HSP90のDC2.4細胞のOVAのクラスＩ抗原提示に対する効果は、HSP90がOVAと共存しないと発揮されないことが明らかとなった。また、一度取り込まれたOVAに対してもHSP90は効果を及ぼさないことも示された（図14カラム（O→H））。HSP90は抗原OVAの取り込みあるいは、そのプロセッシングを増強するということを予想させる。また、この結果は、HSP90がOVAの取り込みをいく分増強すること、および取り込まれたOVAのポリユビキチン化を顕著に増強するという結果（図10）とよく一致している。

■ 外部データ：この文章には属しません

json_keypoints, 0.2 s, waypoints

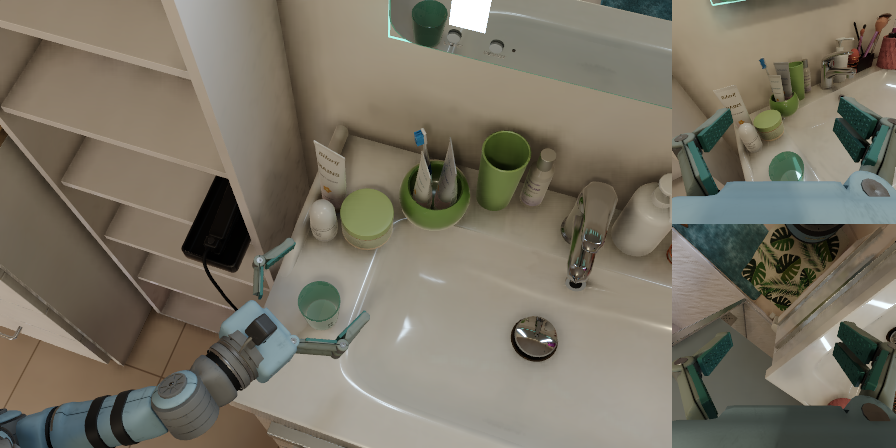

本発明は、新たなCTL誘導能力を獲得した樹状細胞の製造方法を提供した。本発明の製造方法は、抗原クロスプレゼンテーションが増強された樹状細胞を製造することができる方法である。本発明の製造方法によって製造された樹状細胞は、CTL活性化誘導に効果的であるため、癌治療における免疫療法において有効に用いることができると考えられる。

Claims

抗原タンパク質の樹状細胞内ポリユビキチン化を促進させるポリユビキチン化促進処理工程を含む、CTL誘導能力を獲得した樹状細胞の製造方法。
下記（ａ)および（ｂ）の工程を含む、CTL誘導能力を獲得した樹状細胞の製造方法。
（ａ）哺乳動物由来の樹状細胞を単離する工程
（ｂ）抗原タンパク質の樹状細胞内ポリユビキチン化を促進させるポリユビキチン化促進処理工程
下記（ａ)から（ｃ）の工程を含む、CTL誘導能力を獲得した樹状細胞の製造方法。
（ａ）哺乳動物由来の樹状細胞を単離する工程
（ｂ）抗原タンパク質の樹状細胞内ポリユビキチン化を促進させるポリユビキチン化促進処理工程
（ｃ）樹状細胞内における抗原タンパク質のポリユビキチン化の促進を確認する工程
ポリユビキチン化促進処理工程が単離された樹状細胞に抗原タンパク質とHSPとを接触させることを特徴とする工程である、請求項１から３のいずれかに記載のCTL誘導能力を獲得した樹状細胞の製造方法。
HSPがHSP90ファミリーまたはHSP70ファミリーに属するHSPである請求項４に記載の製造方法。
HSP90ファミリーに属するHSPがHSP90である請求項５に記載の製造方法。
ポリユビキチン化促進処理工程がカルボキシル末端に小胞体局在配列が付加された抗原タンパク質を単離された樹状細胞に接触させることを特徴とする工程である、請求項１から３のいずれかに記載のCTL誘導能力を獲得した樹状細胞の製造方法。
小胞体局在配列がKDEL(配列番号3)である請求項７に記載の製造方法。
HSPを有効成分として含む、抗原タンパク質のポリユビキチン化促進剤。
HSPがHSP90である、請求項９に記載の抗原タンパク質のポリユビキチン化促進剤。
小胞体局在配列をコードするDNAを含む、抗原タンパク質のポリユビキチン化促進剤。
小胞体局在配列をコードするDNAを保持するベクターを含む、抗原タンパク質のポリユビキチン化促進剤。
請求項９から請求項１２のいずれかに記載の抗原タンパク質のポリユビキチン化促進剤を有効成分として含む、樹状細胞のCTL誘導能力増強剤。